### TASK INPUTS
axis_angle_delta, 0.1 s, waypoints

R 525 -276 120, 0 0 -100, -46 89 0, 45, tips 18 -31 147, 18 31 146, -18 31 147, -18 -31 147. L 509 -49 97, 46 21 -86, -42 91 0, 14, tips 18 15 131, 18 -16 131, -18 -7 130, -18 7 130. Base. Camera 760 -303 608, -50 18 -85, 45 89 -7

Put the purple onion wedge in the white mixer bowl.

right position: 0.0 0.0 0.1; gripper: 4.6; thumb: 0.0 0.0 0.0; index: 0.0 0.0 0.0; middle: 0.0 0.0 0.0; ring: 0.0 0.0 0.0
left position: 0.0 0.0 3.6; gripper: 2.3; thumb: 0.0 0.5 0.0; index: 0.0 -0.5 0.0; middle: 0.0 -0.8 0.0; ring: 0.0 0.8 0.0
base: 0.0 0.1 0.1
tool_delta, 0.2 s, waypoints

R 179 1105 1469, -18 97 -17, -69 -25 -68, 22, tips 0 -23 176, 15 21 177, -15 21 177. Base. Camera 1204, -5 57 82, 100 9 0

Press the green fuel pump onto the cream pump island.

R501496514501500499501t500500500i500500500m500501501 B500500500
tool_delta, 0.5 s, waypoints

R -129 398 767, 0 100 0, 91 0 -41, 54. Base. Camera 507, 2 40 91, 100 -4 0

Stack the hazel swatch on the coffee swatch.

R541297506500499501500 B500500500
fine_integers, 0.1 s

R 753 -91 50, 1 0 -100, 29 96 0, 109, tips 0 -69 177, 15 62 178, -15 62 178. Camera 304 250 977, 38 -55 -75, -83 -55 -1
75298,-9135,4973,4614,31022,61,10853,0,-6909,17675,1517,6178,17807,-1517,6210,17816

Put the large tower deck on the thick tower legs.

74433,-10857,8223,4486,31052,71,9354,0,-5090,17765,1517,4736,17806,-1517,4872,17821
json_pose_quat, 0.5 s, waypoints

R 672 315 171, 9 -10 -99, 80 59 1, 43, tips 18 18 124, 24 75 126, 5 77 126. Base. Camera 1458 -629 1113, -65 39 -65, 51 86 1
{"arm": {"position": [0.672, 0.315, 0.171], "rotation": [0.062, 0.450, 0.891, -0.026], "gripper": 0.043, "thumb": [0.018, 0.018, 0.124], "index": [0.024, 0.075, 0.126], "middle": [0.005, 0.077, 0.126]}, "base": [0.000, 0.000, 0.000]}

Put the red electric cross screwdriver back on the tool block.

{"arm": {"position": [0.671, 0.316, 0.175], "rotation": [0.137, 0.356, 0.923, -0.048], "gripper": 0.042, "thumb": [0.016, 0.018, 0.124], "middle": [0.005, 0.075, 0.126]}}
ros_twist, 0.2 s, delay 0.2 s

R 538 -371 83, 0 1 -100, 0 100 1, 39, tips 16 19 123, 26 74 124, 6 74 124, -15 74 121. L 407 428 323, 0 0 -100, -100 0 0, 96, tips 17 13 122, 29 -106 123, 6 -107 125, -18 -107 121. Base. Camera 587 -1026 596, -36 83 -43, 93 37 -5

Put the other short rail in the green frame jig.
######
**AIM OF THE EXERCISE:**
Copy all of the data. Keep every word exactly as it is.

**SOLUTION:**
axis_angle_delta, 0.1 s, waypoints

R 525 -276 120, 0 0 -100, -46 89 0, 45, tips 18 -31 147, 18 31 146, -18 31 147, -18 -31 147. L 509 -49 97, 46 21 -86, -42 91 0, 14, tips 18 15 131, 18 -16 131, -18 -7 130, -18 7 130. Base. Camera 760 -303 608, -50 18 -85, 45 89 -7

Put the purple onion wedge in the white mixer bowl.

right position: 0.0 0.0 0.1; gripper: 4.6; thumb: 0.0 0.0 0.0; index: 0.0 0.0 0.0; middle: 0.0 0.0 0.0; ring: 0.0 0.0 0.0
left position: 0.0 0.0 3.6; gripper: 2.3; thumb: 0.0 0.5 0.0; index: 0.0 -0.5 0.0; middle: 0.0 -0.8 0.0; ring: 0.0 0.8 0.0
base: 0.0 0.1 0.1
tool_delta, 0.2 s, waypoints

R 179 1105 1469, -18 97 -17, -69 -25 -68, 22, tips 0 -23 176, 15 21 177, -15 21 177. Base. Camera 1204, -5 57 82, 100 9 0

Press the green fuel pump onto the cream pump island.

R501496514501500499501t500500500i500500500m500501501 B500500500
tool_delta, 0.5 s, waypoints

R -129 398 767, 0 100 0, 91 0 -41, 54. Base. Camera 507, 2 40 91, 100 -4 0

Stack the hazel swatch on the coffee swatch.

R541297506500499501500 B500500500
fine_integers, 0.1 s

R 753 -91 50, 1 0 -100, 29 96 0, 109, tips 0 -69 177, 15 62 178, -15 62 178. Camera 304 250 977, 38 -55 -75, -83 -55 -1
75298,-9135,4973,4614,31022,61,10853,0,-6909,17675,1517,6178,17807,-1517,6210,17816

Put the large tower deck on the thick tower legs.

74433,-10857,8223,4486,31052,71,9354,0,-5090,17765,1517,4736,17806,-1517,4872,17821
json_pose_quat, 0.5 s, waypoints

R 672 315 171, 9 -10 -99, 80 59 1, 43, tips 18 18 124, 24 75 126, 5 77 126. Base. Camera 1458 -629 1113, -65 39 -65, 51 86 1
{"arm": {"position": [0.672, 0.315, 0.171], "rotation": [0.062, 0.450, 0.891, -0.026], "gripper": 0.043, "thumb": [0.018, 0.018, 0.124], "index": [0.024, 0.075, 0.126], "middle": [0.005, 0.077, 0.126]}, "base": [0.000, 0.000, 0.000]}

Put the red electric cross screwdriver back on the tool block.

{"arm": {"position": [0.671, 0.316, 0.175], "rotation": [0.137, 0.356, 0.923, -0.048], "gripper": 0.042, "thumb": [0.016, 0.018, 0.124], "middle": [0.005, 0.075, 0.126]}}
ros_twist, 0.2 s, delay 0.2 s

R 538 -371 83, 0 1 -100, 0 100 1, 39, tips 16 19 123, 26 74 124, 6 74 124, -15 74 121. L 407 428 323, 0 0 -100, -100 0 0, 96, tips 17 13 122, 29 -106 123, 6 -107 125, -18 -107 121. Base. Camera 587 -1026 596, -36 83 -43, 93 37 -5

Put the other short rail in the green frame jig.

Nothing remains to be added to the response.